New Zealand potter (1924–2011)

Leonard Ramsay Castle (23 December 1924 – 29 September 2011) was a New Zealand potter.

==Early life and family==
Born in Auckland on 23 December 1924, Castle was educated at Mount Albert Grammar School. He went on to study at Auckland University College, graduating Bachelor of Science in 1947, and trained as a secondary school teacher at Auckland Teachers' Training College. After a period as a science teacher at Mount Albert Grammar School, he took a lecturing position at Auckland Teachers' College.

In 1959, Castle married Ruth Main. The couple had one child, but later divorced.

==Pottery==
Castle's first experience of pottery was as a 10-year-old, seeing Olive Jones demonstrating at the Auckland Easter Show. Castle began making his first pottery in 1947 and took night classes with Robert Nettleton Field at Avondale College, Auckland. In 1956, he moved to St Ives, Cornwall for a year to work with Bernard Leach and became a full-time potter in 1963. The same year he helped establish the New Zealand Society of Potters.

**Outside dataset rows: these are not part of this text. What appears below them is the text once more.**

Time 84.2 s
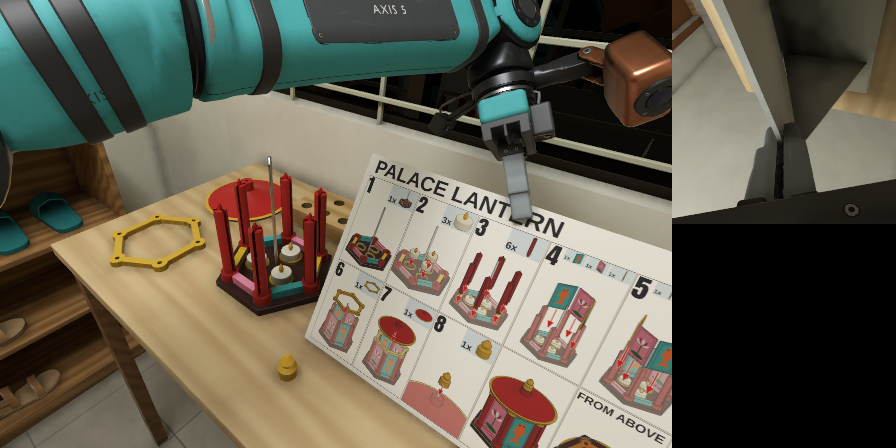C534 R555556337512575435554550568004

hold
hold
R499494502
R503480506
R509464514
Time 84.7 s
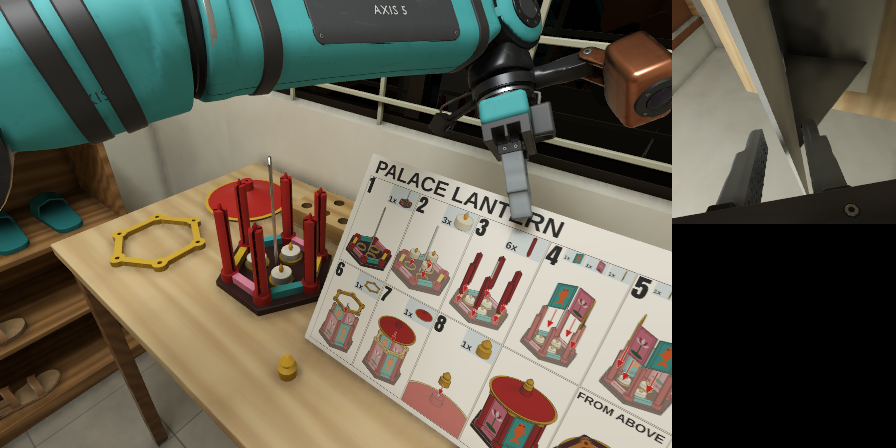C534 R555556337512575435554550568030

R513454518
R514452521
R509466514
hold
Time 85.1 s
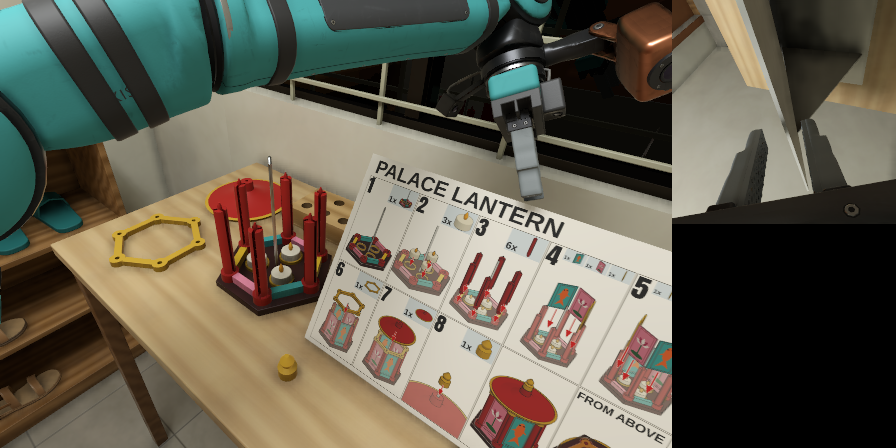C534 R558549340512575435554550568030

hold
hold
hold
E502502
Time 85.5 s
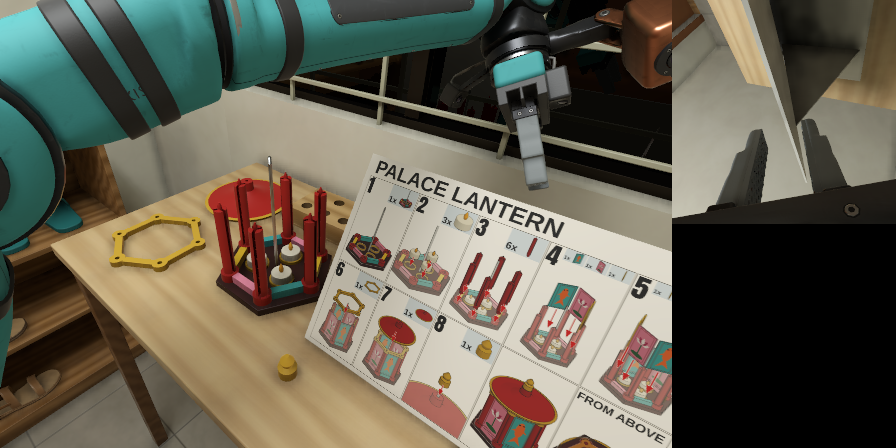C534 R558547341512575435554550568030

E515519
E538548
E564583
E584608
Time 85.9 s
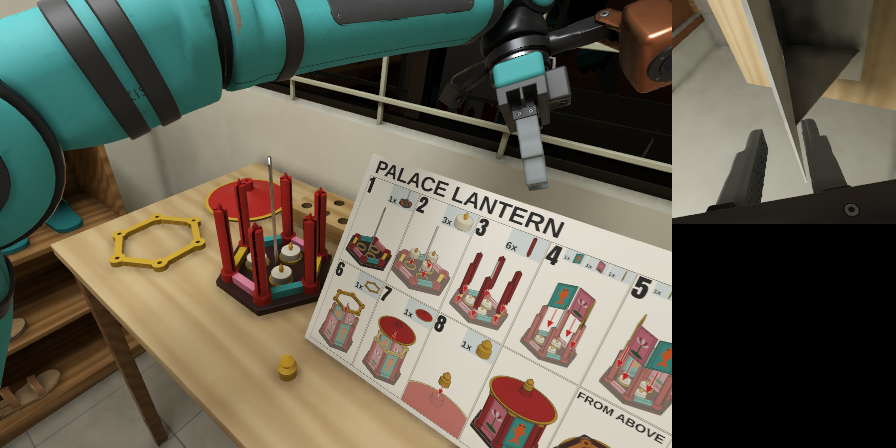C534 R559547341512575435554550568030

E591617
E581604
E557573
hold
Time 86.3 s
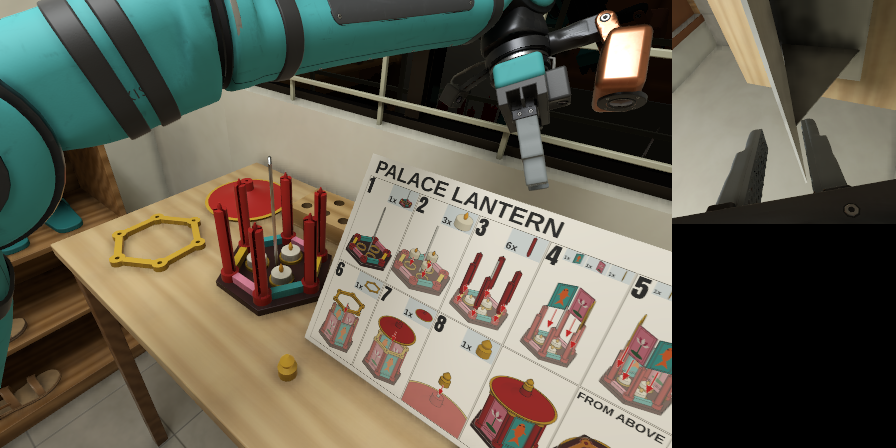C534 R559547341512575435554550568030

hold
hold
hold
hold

In the early 1950s, Castle met Theo Schoon and Schoon decorated the surfaces of pots thrown and fired by Castle. In the 1960s Schoon introduced him to the geothermal areas of the central North Island of New Zealand. Castle has continued to photograph this landscape area, which is also reflected in his pottery.

In the early 1960s, Castle had an architecturally designed house built in the bush of the Waitākere Ranges at 20 Tawini Road, Titirangi, with a kiln and rail system out the back, and a low basement which allowed pottery to be exhibited. The Boyes family, which bought the house, demolished the kiln; however, the bricks from it form the paving round the lower part of the house, and shards from discarded pottery works can still be found amongst the clay soil of the bush behind.

Castle studied pottery in Japan, Korea and China in 1966–67. He named Shoji Hamada as one of his influences. Castle built a new house in South Titirangi with a larger kiln and even more extensive railway to serve it in 1972–73, which is still operating. In 1989, along with a number of other New Zealand ceramic and glass artists, he was commissioned to supply work for the exhibition Treasures of the Underworld for the New Zealand pavilion at the World Expo at Seville in 1991. This work is now in the collection of the Museum of New Zealand Te Papa Tongarewa.

Castle died on 29 September 2011, and was cremated at the Purewa Crematorium.

==Honours and awards==
In the 1986 Queen's Birthday Honours, Castle was appointed a Commander of the Order of the British Empire, for services to pottery. Four years later, he was awarded the New Zealand 1990 Commemoration Medal. Castle was appointed as a Distinguished Companion of the New Zealand Order of Merit in the 2004 New Year Honours, for services to pottery. In 2009, he declined redesignation as a Knight Companion when the New Zealand government restored titular honours.

In 2003, Castle received an Icon award from the New Zealand Arts Foundation.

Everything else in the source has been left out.